Oserons-nous alors un léger bémol ? Il y a, dans son incarnation, une pointe de vulgarité qui nous gêne. Entre ses graves un peu trop poitrinés, ses cheveux d’un noir de jais cascadant sur ses épaules, la robe de Carmencita qu’elle porte dans les jardins de la Reine et les poses aguicheuses que lui réclame la mise en scène, Anita Rachvelishvili évoque davantage Maddalena dans Rigoletto que l’altière Princesse. Raison pour laquelle nous souhaitons vivement la revoir dans un contexte visuel plus « traditionnel ».
Etienne Dupuis est impeccable en Posa : voix arrogante et fermement projetée, aigu facile, legato de haute école, phrasé élégant et éloquent. Quant à René Pape, il campe l’un des Filippo II les plus bouleversants dont nous ayons gardé le souvenir.
Scéniquement, d’abord, sans que l’on sache ce que son portrait de monarque alcoolique, complètement à la dérive dans sa vie personnelle, mais conservant sa dignité et son autorité en public, doit à ses propres dons d’acteur ou à l’influence de Krzysztof Warlikowski. Vocalement, ensuite, grâce à une émission tour à tour impérieuse et comme brisée par le poids de la vieillesse et du désespoir.
Après trente et une années de carrière menées tambour battant, Roberto Alagna n’est logiquement plus en mesure d’éblouir par le soleil de son timbre, comme il le faisait dans le Don Carlos français, au Châtelet, en 1996. L’instrument sonne aujourd’hui plus sec, plus serré, handicaps que l’interprète compense par un art du chant, une qualité de diction et un impact dans l’aigu, qui en font toujours l’un des meilleurs ténors du circuit international.
À une réserve près : Don Carlo s’accommode moins bien que Canio, Otello, ou même Don José, du passage des ans. Il faut à l’Infant une jeunesse vocale que Roberto Alagna, aussi juvénile d’allure soit-il, ne possède plus. Et l’on s’en aperçoit d’autant mieux qu’il fait ici équipe avec une Elisabetta d’une fraîcheur et d’un rayonnement irrésistibles.

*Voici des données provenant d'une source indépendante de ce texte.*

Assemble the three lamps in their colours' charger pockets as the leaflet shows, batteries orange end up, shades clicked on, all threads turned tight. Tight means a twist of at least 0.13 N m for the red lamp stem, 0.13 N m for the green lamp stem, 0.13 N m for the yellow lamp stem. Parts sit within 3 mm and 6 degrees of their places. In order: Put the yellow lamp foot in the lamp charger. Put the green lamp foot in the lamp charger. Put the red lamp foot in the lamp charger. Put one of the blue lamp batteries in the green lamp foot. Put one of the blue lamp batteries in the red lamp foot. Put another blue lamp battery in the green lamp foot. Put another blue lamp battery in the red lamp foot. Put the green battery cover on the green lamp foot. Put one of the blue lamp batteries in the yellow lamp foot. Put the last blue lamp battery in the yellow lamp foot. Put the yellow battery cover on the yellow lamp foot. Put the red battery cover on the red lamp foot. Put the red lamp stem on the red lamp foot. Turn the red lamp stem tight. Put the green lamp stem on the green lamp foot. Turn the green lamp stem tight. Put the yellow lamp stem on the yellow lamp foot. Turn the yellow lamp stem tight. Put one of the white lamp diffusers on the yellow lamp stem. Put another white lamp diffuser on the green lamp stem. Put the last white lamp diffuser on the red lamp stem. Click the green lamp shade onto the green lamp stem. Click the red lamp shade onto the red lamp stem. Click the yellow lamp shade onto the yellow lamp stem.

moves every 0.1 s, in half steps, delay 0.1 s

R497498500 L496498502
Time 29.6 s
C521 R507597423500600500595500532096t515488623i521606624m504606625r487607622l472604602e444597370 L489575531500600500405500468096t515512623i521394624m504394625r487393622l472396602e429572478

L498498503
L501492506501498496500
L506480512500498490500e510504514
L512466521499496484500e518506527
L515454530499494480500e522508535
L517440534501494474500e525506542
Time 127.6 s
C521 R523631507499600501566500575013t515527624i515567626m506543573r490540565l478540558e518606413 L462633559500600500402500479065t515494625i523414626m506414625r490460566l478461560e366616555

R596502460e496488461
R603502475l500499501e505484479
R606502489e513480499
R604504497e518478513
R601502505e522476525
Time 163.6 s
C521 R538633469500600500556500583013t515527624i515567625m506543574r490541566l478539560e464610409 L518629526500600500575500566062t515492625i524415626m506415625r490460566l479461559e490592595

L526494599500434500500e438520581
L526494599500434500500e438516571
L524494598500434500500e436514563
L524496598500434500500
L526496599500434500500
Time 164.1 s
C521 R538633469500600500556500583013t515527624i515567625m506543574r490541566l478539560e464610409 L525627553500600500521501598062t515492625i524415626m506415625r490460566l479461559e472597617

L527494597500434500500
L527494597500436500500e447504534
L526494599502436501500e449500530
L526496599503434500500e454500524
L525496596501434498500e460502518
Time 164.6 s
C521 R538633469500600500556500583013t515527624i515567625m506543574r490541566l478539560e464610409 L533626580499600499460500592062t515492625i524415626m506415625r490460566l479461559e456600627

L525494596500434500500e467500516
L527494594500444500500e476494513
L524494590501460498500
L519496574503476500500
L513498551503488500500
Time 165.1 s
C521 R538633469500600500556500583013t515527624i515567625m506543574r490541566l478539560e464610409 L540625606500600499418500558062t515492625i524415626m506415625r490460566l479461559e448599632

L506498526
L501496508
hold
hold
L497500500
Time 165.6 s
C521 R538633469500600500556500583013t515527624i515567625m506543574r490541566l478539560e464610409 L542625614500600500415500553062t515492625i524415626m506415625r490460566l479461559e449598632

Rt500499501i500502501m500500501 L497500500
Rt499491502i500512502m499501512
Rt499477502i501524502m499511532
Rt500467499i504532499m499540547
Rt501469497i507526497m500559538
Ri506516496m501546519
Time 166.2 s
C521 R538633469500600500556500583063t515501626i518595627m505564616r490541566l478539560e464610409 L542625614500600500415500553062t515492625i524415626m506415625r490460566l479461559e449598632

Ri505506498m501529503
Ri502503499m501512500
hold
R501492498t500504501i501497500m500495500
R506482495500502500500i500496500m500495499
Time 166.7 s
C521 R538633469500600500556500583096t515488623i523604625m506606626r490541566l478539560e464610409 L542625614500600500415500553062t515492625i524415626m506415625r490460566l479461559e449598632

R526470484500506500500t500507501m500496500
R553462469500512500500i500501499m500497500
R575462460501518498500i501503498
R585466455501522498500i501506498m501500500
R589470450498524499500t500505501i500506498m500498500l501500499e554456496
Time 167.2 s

Aleksandra Kurzak, qui nous avait bluffé dans Otello à l’Opéra Bastille, au printemps dernier, avec déjà son époux pour partenaire, se surpasse pour ses débuts dans Don Carlo. Extraordinairement à l’aise dans l’aigu, forte comme pianissimo, parfaitement audible dans la partie inférieure du registre – dans une tessiture pourtant un peu trop basse pour son soprano lyrique, tendant désormais vers le spinto –, elle émeut de bout en bout. C’est elle, sans aucun doute, la révélation de la soirée.